= ATP:ADP antiporter family =

Family of transport proteins

The ATP:ADP Antiporter (AAA) Family (TC# 2.A.12) is a member of the major facilitator superfamily. Members of the AAA family have been sequenced from bacteria and plants.

== Structure and function ==
One protein from the obligate intracellular bacterial parasite, Rickettsia prowazekii, is of 498 amino acyl residues, and is believed to span the membrane 12 times.
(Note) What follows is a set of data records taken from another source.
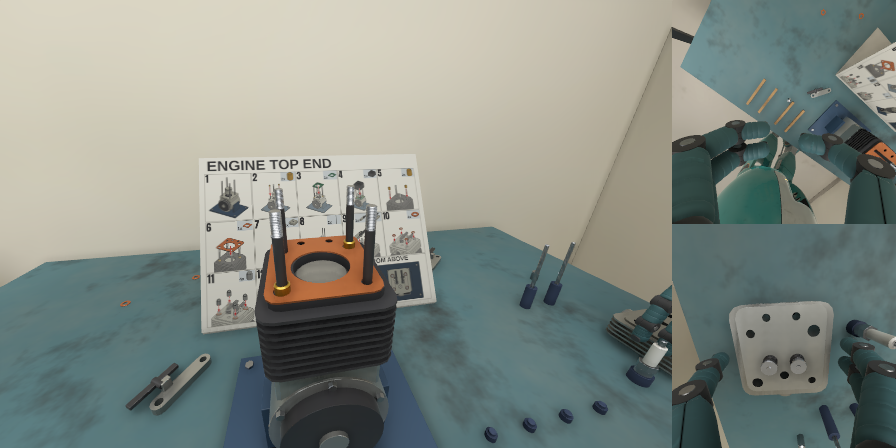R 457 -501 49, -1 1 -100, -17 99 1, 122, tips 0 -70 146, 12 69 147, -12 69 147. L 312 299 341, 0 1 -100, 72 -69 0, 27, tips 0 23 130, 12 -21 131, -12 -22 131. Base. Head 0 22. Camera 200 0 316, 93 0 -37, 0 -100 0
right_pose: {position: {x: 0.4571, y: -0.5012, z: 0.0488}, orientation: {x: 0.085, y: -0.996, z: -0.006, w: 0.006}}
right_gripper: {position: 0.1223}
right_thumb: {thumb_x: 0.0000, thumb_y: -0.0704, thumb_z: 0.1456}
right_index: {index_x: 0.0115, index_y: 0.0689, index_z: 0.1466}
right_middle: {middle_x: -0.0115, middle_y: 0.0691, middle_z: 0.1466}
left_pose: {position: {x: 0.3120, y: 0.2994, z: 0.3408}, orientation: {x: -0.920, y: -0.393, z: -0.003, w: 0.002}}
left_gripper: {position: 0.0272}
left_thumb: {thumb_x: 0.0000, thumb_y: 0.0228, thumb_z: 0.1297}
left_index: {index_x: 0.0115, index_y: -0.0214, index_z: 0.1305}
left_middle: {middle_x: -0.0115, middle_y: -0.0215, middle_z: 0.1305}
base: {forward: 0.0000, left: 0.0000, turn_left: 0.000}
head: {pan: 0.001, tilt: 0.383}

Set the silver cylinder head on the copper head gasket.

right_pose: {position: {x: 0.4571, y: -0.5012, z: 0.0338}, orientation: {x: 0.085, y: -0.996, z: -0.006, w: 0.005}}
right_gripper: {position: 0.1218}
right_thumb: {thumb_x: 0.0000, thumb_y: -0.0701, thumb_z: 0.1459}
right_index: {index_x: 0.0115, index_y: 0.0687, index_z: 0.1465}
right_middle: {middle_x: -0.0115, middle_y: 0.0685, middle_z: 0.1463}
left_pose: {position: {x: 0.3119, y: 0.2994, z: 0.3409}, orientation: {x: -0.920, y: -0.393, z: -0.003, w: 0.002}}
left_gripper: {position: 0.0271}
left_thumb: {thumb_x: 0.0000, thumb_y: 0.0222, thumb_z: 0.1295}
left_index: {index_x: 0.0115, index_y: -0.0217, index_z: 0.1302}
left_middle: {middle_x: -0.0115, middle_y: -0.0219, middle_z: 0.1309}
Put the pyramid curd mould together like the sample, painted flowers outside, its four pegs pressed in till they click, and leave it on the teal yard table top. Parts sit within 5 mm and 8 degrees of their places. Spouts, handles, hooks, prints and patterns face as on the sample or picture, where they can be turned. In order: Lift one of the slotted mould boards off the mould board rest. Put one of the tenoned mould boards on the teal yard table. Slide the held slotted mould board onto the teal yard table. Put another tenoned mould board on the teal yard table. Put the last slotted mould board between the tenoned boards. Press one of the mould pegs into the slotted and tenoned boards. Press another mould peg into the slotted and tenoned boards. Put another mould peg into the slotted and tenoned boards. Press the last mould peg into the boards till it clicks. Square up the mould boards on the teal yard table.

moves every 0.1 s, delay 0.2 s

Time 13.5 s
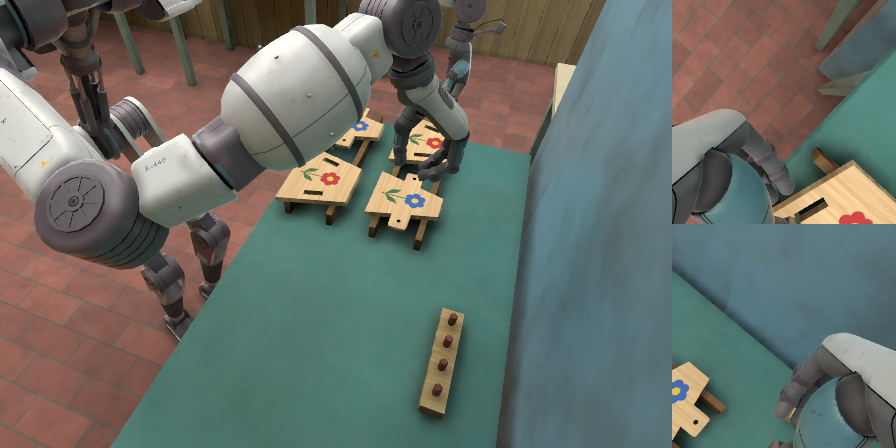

The transporter is an obligate exchange translocase specific for ATP and ADP. It functions to take up ATP from the eukaryotic cell cytoplasm into the bacterium in exchange for ADP. The ATP/ADP uniporters can also transport inorganic phosphate, but not ribonucleoside and monophosphates, as well as deoxyribonucleotides.

== Transport reaction ==
The transport reaction catalyzed by the antiporters is:

ATP (out) + ADP (in) ⇌ ATP (in) + ADP (out)

== Homology ==
The AAA family proteins are distantly related to members of the major facilitator superfamily, and are not related to the mitochondrial ATP/ADP exchangers of the mitochondrial carrier family which pump ATP out of mitochondria in accordance with the polarity of the mitochondrial membrane potential.